If you only care about visualization, you could write another rviz plugin for the nav_msgs/Path type that takes the path (without any additional points) and displays it the way you want.

Long Answer

I'd say what you want warrants another approach then directly using the nav_msgs/Path anyways...

A few points to consider:

  • In your current setup, the start and endpoint would always be at the same position. Even though this might be fine for your current use case, this limits flexibility. You'll always only be able to start at that point. What happens, if you experience something on your mission (failure, event to react to, ...) that requires you to stop following the current path, and restart later. How would you find the point to start from your full path?
  • The nav_msgs/Path consists of an array of geometry_msgs/PoseStampeds. See the (expandend) message definition:

    std_msgs/Header header
      uint32 seq
      time stamp
      string frame_id
    geometry_msgs/PoseStamped[] poses
      std_msgs/Header header
        uint32 seq
        time stamp
        string frame_id
      geometry_msgs/Pose pose
        geometry_msgs/Point position
          float64 x
          float64 y
          float64 z
        geometry_msgs/Quaternion orientation
          float64 x
          float64 y
          float64 z
          float64 w
    

    This is 7 floats, a string, a uint32 and a time object per data point. Assuming your mission isn't just a few meters, this will be a lot of data. Except for the position object (three floats), the others are (most probably) unnecessary. (Most probably, because if you want to drive using the same orientation, you'd have to store the orientation as well, obviously. I'm assuming you are not).
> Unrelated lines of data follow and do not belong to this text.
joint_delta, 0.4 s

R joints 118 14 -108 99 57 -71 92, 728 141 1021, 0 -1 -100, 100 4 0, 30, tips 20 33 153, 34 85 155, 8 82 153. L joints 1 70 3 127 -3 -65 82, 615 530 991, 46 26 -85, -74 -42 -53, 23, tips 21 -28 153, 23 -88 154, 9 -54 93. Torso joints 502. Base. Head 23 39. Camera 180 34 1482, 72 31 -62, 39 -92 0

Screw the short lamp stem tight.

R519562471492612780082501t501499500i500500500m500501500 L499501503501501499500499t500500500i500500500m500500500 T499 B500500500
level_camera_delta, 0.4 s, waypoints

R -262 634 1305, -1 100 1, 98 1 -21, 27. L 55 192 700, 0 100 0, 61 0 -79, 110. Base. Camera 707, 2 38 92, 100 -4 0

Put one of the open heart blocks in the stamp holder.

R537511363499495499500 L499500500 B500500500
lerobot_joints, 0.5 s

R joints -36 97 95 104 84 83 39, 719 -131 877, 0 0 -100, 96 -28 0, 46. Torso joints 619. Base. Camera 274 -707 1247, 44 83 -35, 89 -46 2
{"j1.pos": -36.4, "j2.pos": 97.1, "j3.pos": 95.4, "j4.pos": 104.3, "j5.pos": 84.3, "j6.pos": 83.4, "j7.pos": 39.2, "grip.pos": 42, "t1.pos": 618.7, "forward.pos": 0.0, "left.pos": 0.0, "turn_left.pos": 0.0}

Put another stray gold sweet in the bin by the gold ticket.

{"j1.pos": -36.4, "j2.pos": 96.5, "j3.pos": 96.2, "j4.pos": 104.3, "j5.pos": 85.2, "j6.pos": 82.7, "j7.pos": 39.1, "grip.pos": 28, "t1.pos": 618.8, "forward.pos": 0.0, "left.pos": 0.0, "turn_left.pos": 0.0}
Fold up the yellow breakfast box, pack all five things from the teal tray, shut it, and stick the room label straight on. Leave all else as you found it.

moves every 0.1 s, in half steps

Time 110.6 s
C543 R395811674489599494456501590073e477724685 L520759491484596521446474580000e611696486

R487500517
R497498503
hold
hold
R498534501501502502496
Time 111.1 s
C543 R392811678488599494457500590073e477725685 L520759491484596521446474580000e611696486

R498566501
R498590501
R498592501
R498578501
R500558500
  • The way you describe your "recording" of data, seems to be a path (actual path), where start and end points are pretty far apart. Otherwise you probably wouldn't suggest to artificially add another "end point" close to the start point. You should probably check if your end point and start point are sufficiently close to each other. Same holds for all other solutions.

Thus, back to my original suggestion: Use a geometry_msgs/Polygon (you actually don't even need the stamped version) for storing the points that you want to drive. If you care about orientation, go for geometry_msgs/PoseArray. Both of those types have an rviz plugin that you can use directly (though the pose array is shown as multiple arrows, so I'm not sure if you'd be satisfied with that).

Then implement a simple logic that creates the path from the polygon once you need to send it to the navigation. For a start, just take the polygon points in order, and you'd be right where you are now. But this could be easily extended to later start and stop anywhere "in between" by searching for the closest point on the path w.r.t. your current position and creating the new path from there.